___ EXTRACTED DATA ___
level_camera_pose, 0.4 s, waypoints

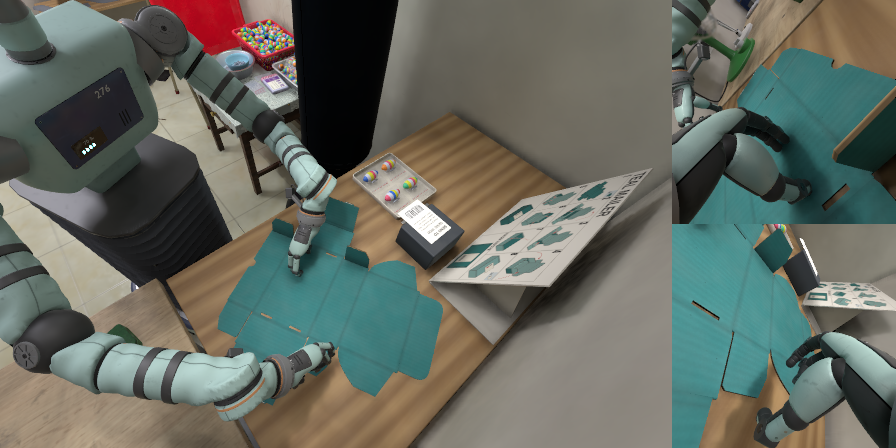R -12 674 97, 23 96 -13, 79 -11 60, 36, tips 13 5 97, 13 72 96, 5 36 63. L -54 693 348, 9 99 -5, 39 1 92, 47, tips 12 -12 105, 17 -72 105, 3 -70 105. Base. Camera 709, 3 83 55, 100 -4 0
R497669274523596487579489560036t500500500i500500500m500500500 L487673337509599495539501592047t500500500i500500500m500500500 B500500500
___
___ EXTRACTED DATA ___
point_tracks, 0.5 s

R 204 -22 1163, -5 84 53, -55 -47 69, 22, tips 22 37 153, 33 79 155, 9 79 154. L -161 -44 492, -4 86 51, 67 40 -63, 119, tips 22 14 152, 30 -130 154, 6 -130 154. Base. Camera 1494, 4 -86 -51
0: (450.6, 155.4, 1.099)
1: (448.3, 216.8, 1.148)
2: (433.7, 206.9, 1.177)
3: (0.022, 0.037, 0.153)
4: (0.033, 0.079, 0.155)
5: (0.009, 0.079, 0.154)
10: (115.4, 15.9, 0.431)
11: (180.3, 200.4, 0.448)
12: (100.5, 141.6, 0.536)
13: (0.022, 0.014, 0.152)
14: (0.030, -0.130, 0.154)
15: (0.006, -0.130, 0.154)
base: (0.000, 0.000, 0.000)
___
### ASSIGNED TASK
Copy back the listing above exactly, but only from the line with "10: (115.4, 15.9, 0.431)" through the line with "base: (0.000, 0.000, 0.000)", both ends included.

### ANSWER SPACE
10: (115.4, 15.9, 0.431)
11: (180.3, 200.4, 0.448)
12: (100.5, 141.6, 0.536)
13: (0.022, 0.014, 0.152)
14: (0.030, -0.130, 0.154)
15: (0.006, -0.130, 0.154)
base: (0.000, 0.000, 0.000)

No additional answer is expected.